A small tap on the crust? Are you for real? The velicity of the impactor greatly increases the effect of the impact. Take the rail gun for example a very small projectile accelerated to hypersonic speeds. Its like a needle strucking with the force of an artillery shell. And we aren't talking about a needle we're talking about a chunk of rock 6 miles across moving at 25 miles a second or faster. The shockwaves from krakatoa circled the Earth 7 times. The impact in the Yucatan was 500000 times as powerful. Its a miracle the planet wasn't knocked completely out of its orbit. In point of fact I thinks its a large reason why our orbit is eliptical. I think our orbit used to be more circular which would have given the whole planet a far more temperate climate.
 
  • #4


Godspanther said:
In point of fact I thinks its a large reason why our orbit is eliptical. I think our orbit used to be more circular which would have given the whole planet a far more temperate climate.

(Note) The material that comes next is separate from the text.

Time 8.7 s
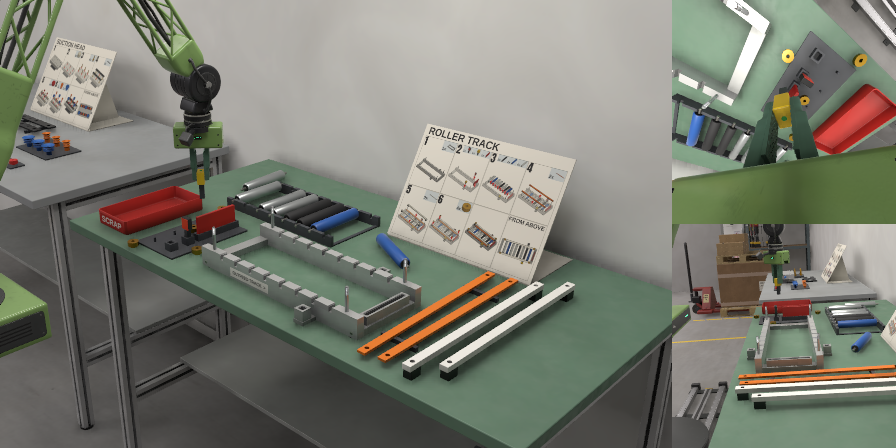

I do agree with your main point, but i disagree on the matter of elliptical orbit significantly affecting climate.. Our seasonal temp variations are due to the Earth's tilt. I.e., northern hemisphere 'summer' occurs when sun's rays strike that region of the Earth's surface in a more-perpendicular fashion. Likewise, winter there occurs when our solar orbit is at a location where Sol's rays meet Earth at a lower angle. The degree of 'ellipse' of Earth's orbit is trivial.
 
  • #5


Godspanther said:
Its a miracle the planet wasn't knocked completely out of its orbit.
The Earth is a ball of rock 8000 miles in diameter moving at 20miles/second around the sun.
To change this you need to hit it with something of similar size at similar speed - a meteor does zilch
 
  • #6
re: NobodySpecial
True, true, I got a little carried away with my response it's just that tiny tim was so oblivious to the obvious it irritated me. Which brings me to my next reply...

re: tkjtkj
You aren't putting 2 & 2 together. The tilt and the ellipse. They may both have had the same cause. Before the impact the Earth may not have had the tilt and may also have had a more cicrular orbit. This may have lead to the degree of seasonal variations.
 
  • #7
Godspanther, you were asking for the magnetic poles, and tiny-tim answered your question.
Now you're asking about Earth being thrown off its orbit, or its rotatonal axis being tilted.
If you'd run the numbers, you'd find that the impact had the potential to change Earth's rotation by 0.000004%, its orbital velocity by 0.00000002 %. So it really is a small tap on the crust, and tiny-tim is completely justified in being oblivious to the alleged "obvious".
 
  • #8
Thanks Ich! :smile:

Just to fill out the numbers, if the meteor had a diameter of 6 miles, and the Earth's diameter is 8000 miles, and assuming the same average density, the ratio of the masses is 8000/6 cubed, or just over 2,000,000,000.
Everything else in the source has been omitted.